Poly(2-oxazolines) with varying alkyl chain lengths (e.g., methyl, ethyl, aryl) and molar masses have been tested for cell cytotoxicity in vitro. A standard 3-(4,5-dimethylthiazol-2-yl)-2,5-diphenyltetrazolium bromide (MTT) assay was used for the estimation of cell viability. Two monomers, 2-methyl-2-oxazoline and 2-ethyl-2-oxazoline, were found to provide polymers with non-cytotoxic properties.
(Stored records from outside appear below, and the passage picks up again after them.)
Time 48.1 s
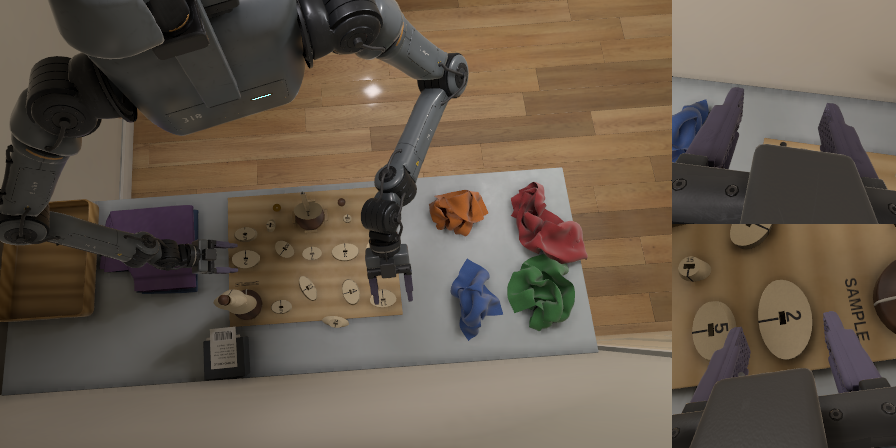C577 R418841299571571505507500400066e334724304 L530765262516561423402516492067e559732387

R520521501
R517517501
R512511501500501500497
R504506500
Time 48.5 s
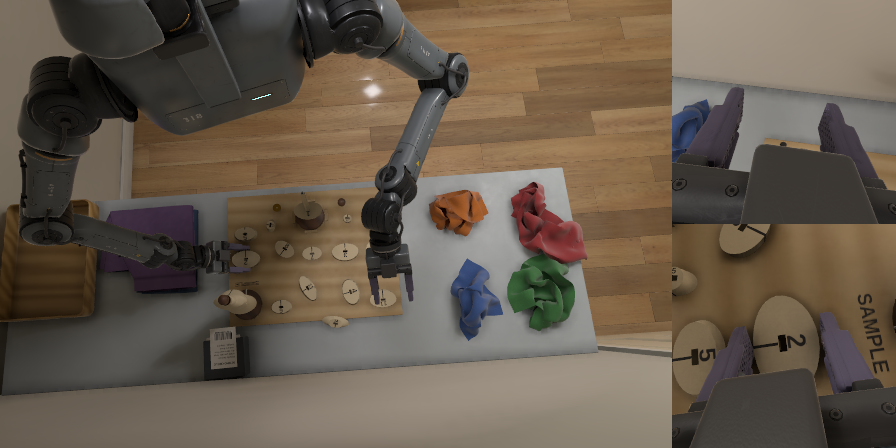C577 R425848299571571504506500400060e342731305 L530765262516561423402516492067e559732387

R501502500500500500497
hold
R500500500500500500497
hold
The dependence of cell viability on molar mass confirmed the expected trend; the viability increased with the higher molar mass of poly(2-ethyl-2-oxazoline) (PETOX), up to 15,000 g/mol. The results obtained for the polymers with aliphatic side chains were compared with the analogues that possessed an aromatic moiety. All results confirmed low cytotoxicity of the polymers prepared by cationic polymerization of 2-alkyl- and 2-aryl-2-oxazolines, which supports their utilization in biomedical applications. Fluorescence microscopy and steady-state fluorescence were used to observe pyrene-labeled polymer interactions with living cells. Polymer accumulated within the cells was found to be dependent on polymer concentration in media. The immunoefficiency of aromatic and aliphatic oxazoline polymers and copolymers was also studied. Phagocytic and metabolic activities of macrophages were used to assess the immunosuppressive effects of the selected copolymers for possible applications in drug delivery and immunobiology. Overall, the tested polymers demonstrated no significant influences on the cellular immunological parameters.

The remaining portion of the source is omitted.